Der Winter ist eine schwere Zeit für unsere Zimmerpflanzen. Zwar stehen sie geschützt im Warmen – genau das aber kann zum Problem werden. Denn im Winterhalbjahr bekommen die Pflanzen widersprüchliche Signale, die sie aus dem Rhythmus bringen und ihre Gesundheit erheblich beeinträchtigen können. Grundsätzlich gilt: „Der Standort einer Zimmerpflanze definiert sich aus der Raumtemperatur und der Lichtsituation“, sagt Olaf Beier, Gärtnermeister aus Siek und Vorstandsmitglied im Bundesverband der Einzelhandelsgärtner (BVE). Nur passen diese beiden Faktoren im Winter oft nicht mehr zusammen: Das Zimmer, in dem sich ja meist auch Menschen aufhalten wollen, wird hochgeheizt – die Lichtmenge aber nicht angepasst. Die Pflanze bekommt also durch die Temperatur den Impuls, weiterhin zu wachsen. Dazu fehlt ihr aber die Energie: Die müsste sie mithilfe der Photosynthese herstellen – wozu sie Licht benötigt. Und genau daran mangelt es in unseren Breitengraden im Winter. Das sind die Zimmerpflanzen, die sehr oft aus den Tropen oder Subtropen stammen, nicht gewöhnt.
Mit Dünger künstlich nachzuhelfen, ist keine gute Idee. Dieser enthält zwar Mineralstoffe, kann aber die Photosynthese nicht ersetzen – mit ihrer Hilfe bildet die Pflanze lebenswichtige Zuckermoleküle. Wird die Pflnze gedüngt, bekommt sie Wachstumsimpulse, die sie durch den fehlenden Zucker jedoch nicht umsetzen kann. Daher ist im Winter für die meisten Arten Düngepause angesagt – Ausnahme sind solche, die gerade blühen.
Optimale Bedingungen wird man den exotischen Zimmergenossen im Winter schwerlich bieten können. Aber man kann versuchen, der Pflanze so gut wie möglich ausgewogene Bedingungen zu bieten. Entweder also, man verändert die Lichtmenge. Die einfachste Methode ist, die Pflanzen so nah wie möglich ans Fenster zu rücken – schließlich kann schon ein Abstand von einem Meter oder etwa ein Vorhang die Lichtmenge empfindlich reduzieren. Wer auf Nummer Sicher gehen will, schafft sich einen Luxmeter an und misst nach: Liegt der Wert unter 500, ist es auf jeden Fall zu dunkel, die Pflanze wird über kurz oder lang eingehen, sagt die Floristmeisterin Ute Kersting. Ab einem Wert von 1000 Lux wachsen die Pflanzen zwar nicht, manche Arten überleben aber. Das Optimum liegt für die meisten Arten bei etwa 10 000 Lux – im Winter erreicht ein bedeckter Himmel in unseren Breiten lediglich 3500 Lux.

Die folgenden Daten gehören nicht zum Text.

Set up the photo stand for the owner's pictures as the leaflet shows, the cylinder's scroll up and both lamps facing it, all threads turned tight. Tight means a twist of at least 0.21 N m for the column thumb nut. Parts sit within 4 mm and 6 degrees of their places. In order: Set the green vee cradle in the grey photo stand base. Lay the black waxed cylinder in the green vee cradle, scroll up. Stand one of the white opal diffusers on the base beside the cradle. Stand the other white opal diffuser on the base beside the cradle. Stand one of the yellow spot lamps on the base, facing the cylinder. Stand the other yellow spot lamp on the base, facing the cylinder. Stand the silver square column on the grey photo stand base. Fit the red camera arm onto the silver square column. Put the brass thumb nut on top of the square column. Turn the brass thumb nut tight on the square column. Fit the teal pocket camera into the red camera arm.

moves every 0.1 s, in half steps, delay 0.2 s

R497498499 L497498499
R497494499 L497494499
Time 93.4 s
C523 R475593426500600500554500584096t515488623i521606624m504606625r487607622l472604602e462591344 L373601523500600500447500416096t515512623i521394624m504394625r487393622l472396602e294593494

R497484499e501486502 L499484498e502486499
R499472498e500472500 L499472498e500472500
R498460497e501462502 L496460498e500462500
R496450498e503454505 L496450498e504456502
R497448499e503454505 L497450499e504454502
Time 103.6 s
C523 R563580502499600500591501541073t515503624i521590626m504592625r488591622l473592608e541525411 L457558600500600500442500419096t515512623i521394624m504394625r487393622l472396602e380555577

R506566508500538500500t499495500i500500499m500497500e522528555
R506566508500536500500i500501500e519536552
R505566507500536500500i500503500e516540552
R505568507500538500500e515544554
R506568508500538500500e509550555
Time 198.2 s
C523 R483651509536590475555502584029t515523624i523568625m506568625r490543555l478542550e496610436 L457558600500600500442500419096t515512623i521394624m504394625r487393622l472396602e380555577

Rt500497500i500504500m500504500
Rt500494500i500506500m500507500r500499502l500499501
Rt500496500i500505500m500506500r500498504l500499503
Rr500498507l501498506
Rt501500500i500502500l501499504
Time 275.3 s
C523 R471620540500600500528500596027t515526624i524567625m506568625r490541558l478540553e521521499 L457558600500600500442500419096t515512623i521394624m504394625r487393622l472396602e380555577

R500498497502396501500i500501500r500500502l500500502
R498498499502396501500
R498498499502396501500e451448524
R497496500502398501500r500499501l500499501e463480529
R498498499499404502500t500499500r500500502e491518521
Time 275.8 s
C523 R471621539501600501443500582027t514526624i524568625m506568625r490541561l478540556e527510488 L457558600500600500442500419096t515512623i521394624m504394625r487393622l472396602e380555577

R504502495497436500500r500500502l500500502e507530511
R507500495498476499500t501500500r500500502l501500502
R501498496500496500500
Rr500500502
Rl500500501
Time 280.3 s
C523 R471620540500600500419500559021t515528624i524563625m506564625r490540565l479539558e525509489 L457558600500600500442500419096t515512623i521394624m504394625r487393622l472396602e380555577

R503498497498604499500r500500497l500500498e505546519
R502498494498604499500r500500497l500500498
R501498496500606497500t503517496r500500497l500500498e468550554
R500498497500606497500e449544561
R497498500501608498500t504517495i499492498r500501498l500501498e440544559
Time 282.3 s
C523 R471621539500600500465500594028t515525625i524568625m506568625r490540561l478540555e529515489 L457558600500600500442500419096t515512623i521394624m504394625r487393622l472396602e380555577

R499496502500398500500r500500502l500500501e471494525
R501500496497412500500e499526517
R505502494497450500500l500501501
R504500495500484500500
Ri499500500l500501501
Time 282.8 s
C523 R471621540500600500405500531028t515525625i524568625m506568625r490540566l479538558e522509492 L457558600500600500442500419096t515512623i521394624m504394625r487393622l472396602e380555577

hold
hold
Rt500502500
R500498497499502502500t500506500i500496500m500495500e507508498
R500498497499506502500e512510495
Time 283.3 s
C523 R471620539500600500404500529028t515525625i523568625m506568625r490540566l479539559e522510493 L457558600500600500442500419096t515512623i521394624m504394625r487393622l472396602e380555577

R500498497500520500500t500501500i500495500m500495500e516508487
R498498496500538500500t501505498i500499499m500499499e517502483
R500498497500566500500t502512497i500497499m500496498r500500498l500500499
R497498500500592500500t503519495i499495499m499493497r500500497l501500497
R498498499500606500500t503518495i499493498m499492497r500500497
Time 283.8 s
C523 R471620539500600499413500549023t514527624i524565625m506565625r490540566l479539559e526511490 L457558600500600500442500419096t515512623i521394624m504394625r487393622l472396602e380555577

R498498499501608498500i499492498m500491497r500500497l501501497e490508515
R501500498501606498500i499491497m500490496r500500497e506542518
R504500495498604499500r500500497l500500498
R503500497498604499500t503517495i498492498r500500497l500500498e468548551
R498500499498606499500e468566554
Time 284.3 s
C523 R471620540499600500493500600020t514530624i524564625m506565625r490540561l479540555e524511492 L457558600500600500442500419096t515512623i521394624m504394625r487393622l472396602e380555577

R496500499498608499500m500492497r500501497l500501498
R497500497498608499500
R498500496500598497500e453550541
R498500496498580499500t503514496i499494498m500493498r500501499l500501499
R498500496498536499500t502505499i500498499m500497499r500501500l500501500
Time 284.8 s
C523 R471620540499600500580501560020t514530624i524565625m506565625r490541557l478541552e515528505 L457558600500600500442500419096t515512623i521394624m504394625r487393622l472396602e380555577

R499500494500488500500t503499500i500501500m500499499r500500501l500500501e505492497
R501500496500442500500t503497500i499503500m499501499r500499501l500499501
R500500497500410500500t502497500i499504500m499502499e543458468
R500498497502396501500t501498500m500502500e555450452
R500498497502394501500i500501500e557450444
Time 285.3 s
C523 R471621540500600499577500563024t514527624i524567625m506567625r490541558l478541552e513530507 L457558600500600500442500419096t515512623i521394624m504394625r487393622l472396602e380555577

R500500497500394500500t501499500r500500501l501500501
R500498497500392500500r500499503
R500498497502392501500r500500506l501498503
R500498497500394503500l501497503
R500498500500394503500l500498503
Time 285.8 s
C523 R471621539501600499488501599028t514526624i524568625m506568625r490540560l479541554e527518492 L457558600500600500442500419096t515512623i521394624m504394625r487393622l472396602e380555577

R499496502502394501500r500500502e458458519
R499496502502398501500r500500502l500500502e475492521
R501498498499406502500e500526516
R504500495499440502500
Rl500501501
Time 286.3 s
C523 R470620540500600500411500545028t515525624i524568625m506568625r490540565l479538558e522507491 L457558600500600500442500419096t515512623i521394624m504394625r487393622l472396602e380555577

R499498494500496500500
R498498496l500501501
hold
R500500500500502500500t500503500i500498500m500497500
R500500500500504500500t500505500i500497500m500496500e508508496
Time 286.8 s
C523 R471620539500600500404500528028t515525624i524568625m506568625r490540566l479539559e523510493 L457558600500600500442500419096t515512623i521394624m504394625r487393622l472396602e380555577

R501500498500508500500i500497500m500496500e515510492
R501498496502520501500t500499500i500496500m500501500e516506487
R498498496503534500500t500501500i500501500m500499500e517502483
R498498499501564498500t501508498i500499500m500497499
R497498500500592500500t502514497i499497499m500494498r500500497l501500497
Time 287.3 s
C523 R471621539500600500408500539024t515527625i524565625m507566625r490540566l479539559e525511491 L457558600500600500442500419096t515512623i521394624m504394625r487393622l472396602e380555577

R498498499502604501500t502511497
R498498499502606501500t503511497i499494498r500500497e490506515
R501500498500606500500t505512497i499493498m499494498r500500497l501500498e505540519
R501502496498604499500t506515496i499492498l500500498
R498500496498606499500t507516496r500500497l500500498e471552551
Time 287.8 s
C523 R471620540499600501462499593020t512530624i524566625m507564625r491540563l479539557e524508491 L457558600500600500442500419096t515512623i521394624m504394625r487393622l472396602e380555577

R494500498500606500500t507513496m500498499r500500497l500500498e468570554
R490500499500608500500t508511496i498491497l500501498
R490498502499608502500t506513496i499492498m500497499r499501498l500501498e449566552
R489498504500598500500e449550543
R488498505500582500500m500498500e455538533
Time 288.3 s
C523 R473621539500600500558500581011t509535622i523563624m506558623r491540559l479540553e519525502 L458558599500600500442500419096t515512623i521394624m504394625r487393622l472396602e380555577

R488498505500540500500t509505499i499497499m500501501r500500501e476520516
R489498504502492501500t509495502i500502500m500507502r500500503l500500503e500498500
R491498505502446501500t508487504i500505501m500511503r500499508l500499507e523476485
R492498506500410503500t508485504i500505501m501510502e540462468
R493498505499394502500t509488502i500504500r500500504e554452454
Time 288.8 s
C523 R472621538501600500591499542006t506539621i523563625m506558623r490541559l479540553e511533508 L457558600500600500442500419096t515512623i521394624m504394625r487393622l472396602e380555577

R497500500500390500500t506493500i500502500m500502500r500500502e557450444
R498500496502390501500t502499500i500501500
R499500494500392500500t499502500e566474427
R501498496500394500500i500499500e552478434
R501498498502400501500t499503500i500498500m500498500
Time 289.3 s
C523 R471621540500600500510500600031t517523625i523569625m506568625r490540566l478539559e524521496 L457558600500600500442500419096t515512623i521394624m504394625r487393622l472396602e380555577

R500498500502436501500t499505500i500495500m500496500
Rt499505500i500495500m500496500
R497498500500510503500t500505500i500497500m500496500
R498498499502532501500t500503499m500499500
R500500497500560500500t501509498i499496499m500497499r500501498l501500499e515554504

Selbst am Fenster kann es da also für anspruchsvolle Arten zu dunkel sein. Orientieren kann man sich auch an der Größe der Blätter: Je mehr Fläche sie haben, desto mehr Licht können sie auffangen – in der Natur leben die dazugehörigen Pflanzen oft in den unteren Schichten eines Regenwaldes, wie etwa Philodendron, Monstera oder Efeutute.
Reicht das Licht nicht aus, sind die Fensterplätze belegt oder ist die Pflanze zu groß, kann man mit Pflanzenlampen nachhelfen, Led-leuchten brauchen vergleichsweise wenig Strom. Angesichts der aktuellen Energiepreise muss man sich aber überlegen, ob man sich diese zusätzliche Beleuchtung leisten kann und will.
Die Energiesparbemühungen kann man gut mit der zweiten Möglichkeit der Pflanzen-überwinterung kombinieren: Statt die Lichtmenge zu erhöhen, kann man im Gegenzug die Raumtemperatur reduzieren, um der Pflanze keine Wachstumsimpulse zu geben – das verringert ihren Energiebedarf. Die Pflanze braucht dann auch weniger Wasser – gießt man zu viel, faulen die Wurzeln.
Tropische Pflanzen sind eine Winterpause aus ihrer Heimat zwar nicht gewöhnt, können sich aber bis zu einem gewissen Grad damit arrangieren. Manche Pflanzen, beispielsweise einige Orchideenarten, bekommen durch die kühleren
Temperaturen sogar einen Impuls, um neue Blüten anzusetzen.
Optimalerweise weiß man also über die Herkunft seiner Zimmerpflanzen Bescheid und verteilt sie im Winter so in den Räumen, dass Lichtverhältnisse und Temperatur möglichst gut zu den Gewächsen passen. Für die Kandidaten im wärmeren Wohnzimmer sollte man allerdings einen weiteren Faktor beachten: die Luftfeuchtigkeit. Sie ist im beheizten Zimmer fast immer zu niedrig – tropische Pflanzen etwa sind in ihrer Heimat rund 90 Prozent gewohnt. Diesen Wert kann man in der Wohnung alleine wegen der Schimmelgefahr nicht bieten. Ein Kompromiss sind aber um die Pflanzen herum aufgestellte Wasserschalen, Zimmerbrunnen und eine regelmäßige Dusche mit der Sprühflasche.